The elegance of multicomputation lies in how it transforms these apparent limitations into natural features. By considering all possible rules simultaneously, the Halting Problem transforms from a system limitation into a statement about observer capabilities. Similarly, Gödel’s incompleteness becomes a natural features of how different observers, with their computational bounds, can access different “true but unprovable” statements. This shifts our perspective from seeking absolute mathematical truth to understanding how observers can access different, equally valid realities.
In other words, multicomputation is not merely looking at “given states” where time is a variable, it is looking at all possible whole histories for the system. It is designed to capture the evolution that occurs before arriving at the given state, and where it will go next. It describes what an observer sampling the whole multicomputational process would perceive. [10]
This reframing ought to have profound implications for how we approach complex problems across disciplines. Instead of trying to reduce systems to their simplest axioms, we can study how different observational frameworks reveal the objective axioms of complexity in the universe.
Universal Pattern Matching (MESA Theory)
How can one develop a multicomputational model to describe emergence?
The answer lies in applying our understanding of how systems self-organise and minimise free-energy with respect to the lens of multicomputation.
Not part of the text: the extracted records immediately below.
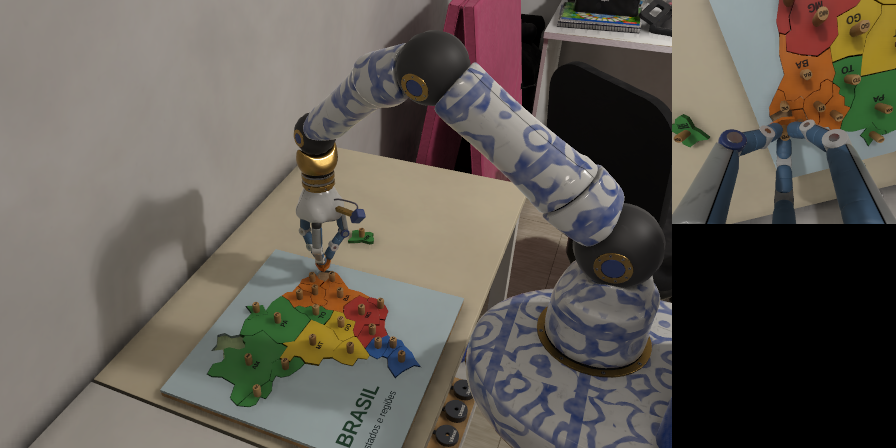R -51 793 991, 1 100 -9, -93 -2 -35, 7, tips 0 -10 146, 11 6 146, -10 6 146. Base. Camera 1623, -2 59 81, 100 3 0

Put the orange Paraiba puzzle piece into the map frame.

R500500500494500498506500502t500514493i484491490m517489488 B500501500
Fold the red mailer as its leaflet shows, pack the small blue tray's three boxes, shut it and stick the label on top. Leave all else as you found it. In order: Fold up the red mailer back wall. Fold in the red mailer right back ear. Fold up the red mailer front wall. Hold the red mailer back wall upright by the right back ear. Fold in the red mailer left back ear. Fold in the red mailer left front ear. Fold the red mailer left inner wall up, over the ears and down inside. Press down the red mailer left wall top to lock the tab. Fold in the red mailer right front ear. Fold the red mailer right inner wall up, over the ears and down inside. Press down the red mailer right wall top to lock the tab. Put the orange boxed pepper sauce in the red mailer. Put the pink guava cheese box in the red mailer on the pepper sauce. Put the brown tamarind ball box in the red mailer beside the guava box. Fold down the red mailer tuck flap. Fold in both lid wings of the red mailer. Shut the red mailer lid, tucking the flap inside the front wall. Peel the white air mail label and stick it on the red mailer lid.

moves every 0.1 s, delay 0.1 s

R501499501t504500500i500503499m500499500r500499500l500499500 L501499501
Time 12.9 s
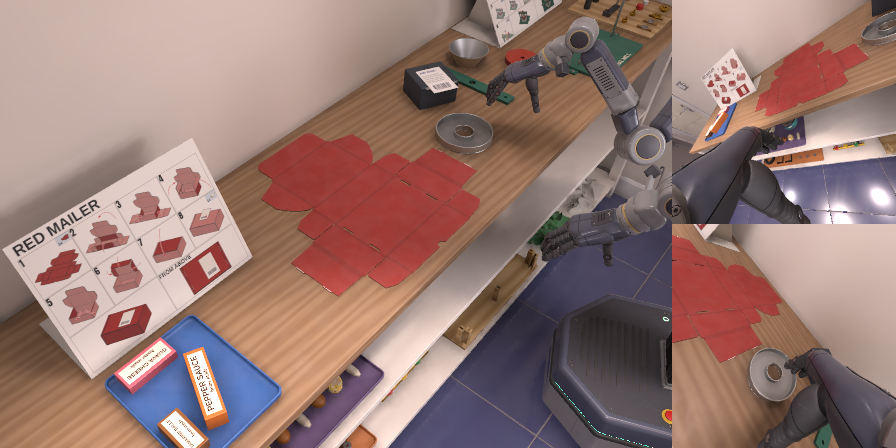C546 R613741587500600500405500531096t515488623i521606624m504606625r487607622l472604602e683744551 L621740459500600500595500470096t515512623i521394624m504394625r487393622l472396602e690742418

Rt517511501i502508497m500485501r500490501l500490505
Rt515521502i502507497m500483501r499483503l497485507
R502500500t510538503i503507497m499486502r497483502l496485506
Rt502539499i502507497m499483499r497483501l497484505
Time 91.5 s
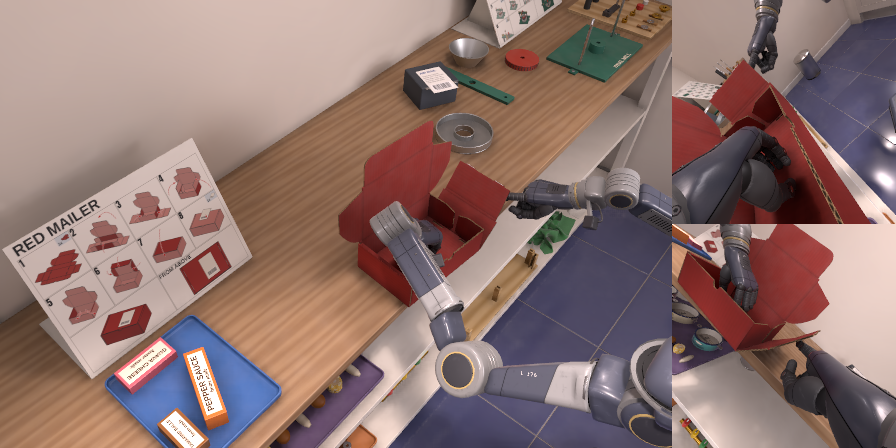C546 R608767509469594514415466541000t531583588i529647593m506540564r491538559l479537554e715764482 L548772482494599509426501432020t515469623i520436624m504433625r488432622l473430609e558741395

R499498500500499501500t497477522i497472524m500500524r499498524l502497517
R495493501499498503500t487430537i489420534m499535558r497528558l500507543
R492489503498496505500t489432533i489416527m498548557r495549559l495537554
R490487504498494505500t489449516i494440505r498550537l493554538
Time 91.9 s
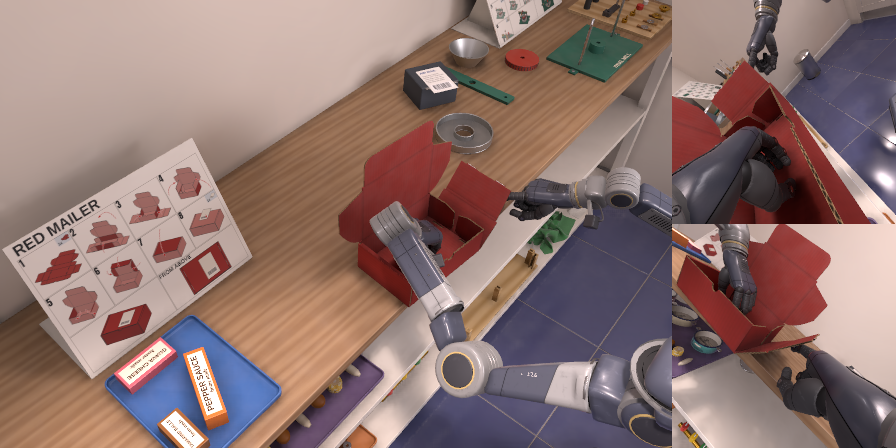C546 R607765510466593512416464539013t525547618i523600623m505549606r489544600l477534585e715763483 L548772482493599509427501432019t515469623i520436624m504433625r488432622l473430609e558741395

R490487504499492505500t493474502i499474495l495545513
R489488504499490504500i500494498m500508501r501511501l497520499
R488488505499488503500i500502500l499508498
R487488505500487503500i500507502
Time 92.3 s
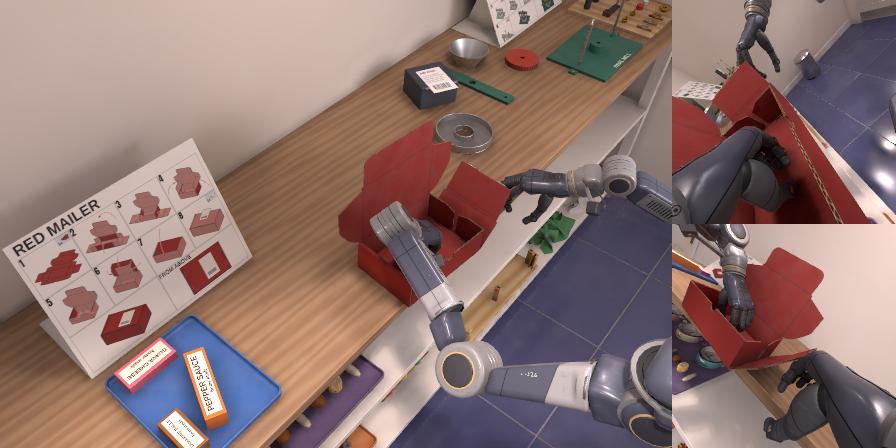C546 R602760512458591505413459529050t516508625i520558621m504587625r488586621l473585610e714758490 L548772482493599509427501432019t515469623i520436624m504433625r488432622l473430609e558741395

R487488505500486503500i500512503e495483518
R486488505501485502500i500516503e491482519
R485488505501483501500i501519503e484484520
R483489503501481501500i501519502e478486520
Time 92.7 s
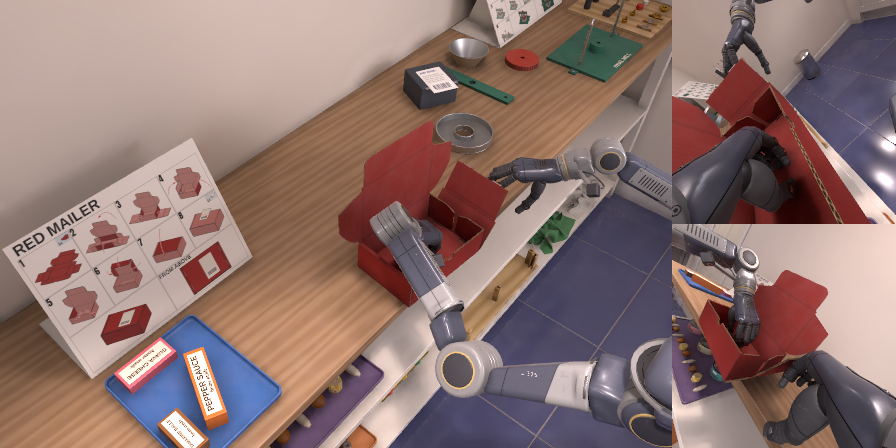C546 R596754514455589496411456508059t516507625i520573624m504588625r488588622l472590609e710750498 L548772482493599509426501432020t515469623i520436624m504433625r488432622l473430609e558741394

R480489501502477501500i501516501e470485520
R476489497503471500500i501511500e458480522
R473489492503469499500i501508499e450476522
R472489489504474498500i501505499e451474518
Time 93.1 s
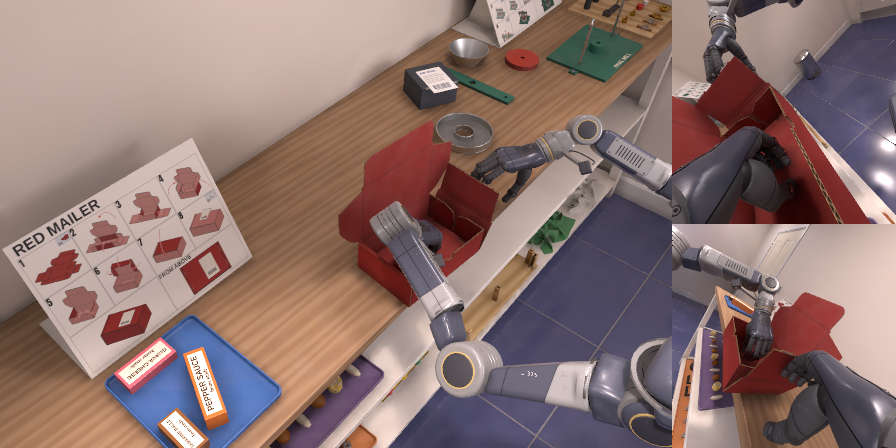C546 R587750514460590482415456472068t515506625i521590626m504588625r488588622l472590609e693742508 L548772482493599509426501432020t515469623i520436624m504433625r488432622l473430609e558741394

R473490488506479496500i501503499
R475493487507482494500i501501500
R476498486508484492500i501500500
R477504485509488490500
We’ll use these branches, along with assembly theory to introduce a theoretical framework called MESA (Multicomputational Emergent Self-Assembly) to unify these ideas.
Free Energy
The free energy principle, first conceived by Hermann von Helmholtz and more recently by Karl Friston, provides the thermodynamic foundation. It states that any system maintaining its own organisation can be modeled using a Markov blanket: a statistical boundary that separates internal states from external influences.
Friston’s free energy principle (abstracted from von Helmholtz) suggests any system that maintains its organisation can be modelled as an internal state within a Markov blanket.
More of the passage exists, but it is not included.